The political benefits accruing from Irish leadership were seen in a series of partnerships with the UN, the EU, the UK and US governments.

Lead role

In looking to the future Ireland should seek to continue its lead role in fighting global undernutrition. But the focus should broaden through placing food and nutrition at the heart of Irish foreign policy in a more strategic, long-term and whole-of-government approach.

The changing nature of malnutrition should also be recognised. Six of the top nine risk factors to global health now relate to diet, with major long-term consequences for public health and finances.

This problem will inevitably move up the international political agenda within the next decade. In response, Ireland requires a comprehensive national food and nutrition policy to continue Irish leadership in tackling global undernutrition.

Three other linked topics should be considered as pillars of future Irish foreign policy – the Sustainable Development Goals (SDGs), the Paris agreement on climate change, and migration. Specific commitments should be made under each pillar, but, in addition to being a pillar in its own right, food and nutrition should form an integral part of the other three pillars.

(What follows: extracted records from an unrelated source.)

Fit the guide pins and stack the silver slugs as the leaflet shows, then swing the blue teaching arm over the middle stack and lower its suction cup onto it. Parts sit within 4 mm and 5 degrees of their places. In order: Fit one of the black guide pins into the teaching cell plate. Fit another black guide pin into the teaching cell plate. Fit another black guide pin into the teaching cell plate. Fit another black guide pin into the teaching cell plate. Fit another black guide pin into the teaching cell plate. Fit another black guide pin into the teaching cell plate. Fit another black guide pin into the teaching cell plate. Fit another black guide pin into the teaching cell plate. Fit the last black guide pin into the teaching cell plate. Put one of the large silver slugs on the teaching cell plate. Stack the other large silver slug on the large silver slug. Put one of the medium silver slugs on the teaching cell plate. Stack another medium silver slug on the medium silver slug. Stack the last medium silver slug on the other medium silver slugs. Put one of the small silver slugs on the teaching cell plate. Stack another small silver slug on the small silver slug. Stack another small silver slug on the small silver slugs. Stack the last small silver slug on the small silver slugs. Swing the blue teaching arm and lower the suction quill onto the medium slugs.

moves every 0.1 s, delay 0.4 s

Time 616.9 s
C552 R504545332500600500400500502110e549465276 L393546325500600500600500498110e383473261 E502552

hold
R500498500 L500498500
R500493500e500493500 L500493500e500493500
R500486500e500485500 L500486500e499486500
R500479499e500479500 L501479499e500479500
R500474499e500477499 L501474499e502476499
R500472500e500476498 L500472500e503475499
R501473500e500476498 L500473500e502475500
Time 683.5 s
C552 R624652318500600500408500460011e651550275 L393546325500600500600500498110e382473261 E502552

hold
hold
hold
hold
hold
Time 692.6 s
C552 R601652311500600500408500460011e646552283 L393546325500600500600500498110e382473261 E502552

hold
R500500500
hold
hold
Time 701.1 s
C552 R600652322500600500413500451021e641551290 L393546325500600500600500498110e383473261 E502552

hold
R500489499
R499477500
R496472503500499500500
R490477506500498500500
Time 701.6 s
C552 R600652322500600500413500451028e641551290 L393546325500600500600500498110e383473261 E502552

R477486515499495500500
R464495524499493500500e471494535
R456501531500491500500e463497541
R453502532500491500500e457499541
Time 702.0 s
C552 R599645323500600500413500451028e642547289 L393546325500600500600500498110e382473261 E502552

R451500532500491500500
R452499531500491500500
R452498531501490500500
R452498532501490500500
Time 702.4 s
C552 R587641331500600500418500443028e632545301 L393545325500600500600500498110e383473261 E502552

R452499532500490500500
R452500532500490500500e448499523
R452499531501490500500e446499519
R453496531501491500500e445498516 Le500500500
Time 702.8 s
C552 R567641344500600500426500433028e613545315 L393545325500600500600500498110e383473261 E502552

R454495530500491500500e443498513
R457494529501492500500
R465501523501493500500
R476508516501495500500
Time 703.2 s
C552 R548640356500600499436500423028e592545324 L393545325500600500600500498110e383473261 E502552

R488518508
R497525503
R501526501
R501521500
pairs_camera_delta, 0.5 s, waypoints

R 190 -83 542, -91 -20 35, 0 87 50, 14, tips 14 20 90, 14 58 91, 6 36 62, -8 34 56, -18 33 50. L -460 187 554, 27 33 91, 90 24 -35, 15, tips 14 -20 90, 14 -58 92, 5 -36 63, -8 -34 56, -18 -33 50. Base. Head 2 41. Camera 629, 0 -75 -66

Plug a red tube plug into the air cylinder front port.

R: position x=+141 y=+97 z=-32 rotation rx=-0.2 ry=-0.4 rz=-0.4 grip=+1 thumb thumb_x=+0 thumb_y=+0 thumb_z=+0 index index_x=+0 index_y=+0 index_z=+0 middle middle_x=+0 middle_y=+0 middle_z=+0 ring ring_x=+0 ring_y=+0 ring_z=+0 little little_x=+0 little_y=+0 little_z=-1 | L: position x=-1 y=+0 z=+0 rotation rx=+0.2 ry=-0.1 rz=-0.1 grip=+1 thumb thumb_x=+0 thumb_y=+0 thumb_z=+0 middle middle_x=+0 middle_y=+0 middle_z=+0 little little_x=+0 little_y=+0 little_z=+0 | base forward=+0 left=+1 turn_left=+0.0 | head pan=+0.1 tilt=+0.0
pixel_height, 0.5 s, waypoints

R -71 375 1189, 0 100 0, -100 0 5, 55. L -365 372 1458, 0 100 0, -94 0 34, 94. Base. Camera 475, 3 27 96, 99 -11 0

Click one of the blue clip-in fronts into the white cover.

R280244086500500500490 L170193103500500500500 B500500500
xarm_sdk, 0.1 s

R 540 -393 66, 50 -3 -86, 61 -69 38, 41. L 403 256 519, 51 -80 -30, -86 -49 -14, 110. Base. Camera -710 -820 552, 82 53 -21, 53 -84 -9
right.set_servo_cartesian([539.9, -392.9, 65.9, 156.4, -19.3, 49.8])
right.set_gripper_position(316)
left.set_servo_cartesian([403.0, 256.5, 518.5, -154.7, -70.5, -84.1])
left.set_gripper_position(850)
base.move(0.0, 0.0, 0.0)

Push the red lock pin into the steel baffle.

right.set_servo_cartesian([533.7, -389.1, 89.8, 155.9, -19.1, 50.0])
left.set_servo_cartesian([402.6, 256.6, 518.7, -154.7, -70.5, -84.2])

The SDGs are the agreed global development agenda until 2030, and were finalised in 2015 under the co-chairmanship of Ireland and Kenya at the UN.

A commitment to prioritising climate change will necessarily involve a rewrite of current Irish policy to make it credible at home and abroad.

Root causes

Adoption of migration as a priority would signal that Ireland will commit to working with its EU partners, the African Union, African countries and regions to address the root causes of migration, including conflict, governance standards, climate change and poverty.

Minister for Foreign Affairs Simon Coveney has recently initiated a review of Irish development aid policy. The past decade has shown how an intelligent and well targeted aid programme can be a key part of Ireland’s wider foreign policy, can achieve influence on important global issues, and deliver political benefits in so doing.

The challenges of a post-Brexit world mean that the choices made in future foreign policy will be crucially important in shaping Irish political influence and economic success.

Tom Arnold is a member of the Global Panel on Agriculture and Food Systems for Nutrition. He is chair of the Irish Times Trust, and a member of the board of the Irish Times.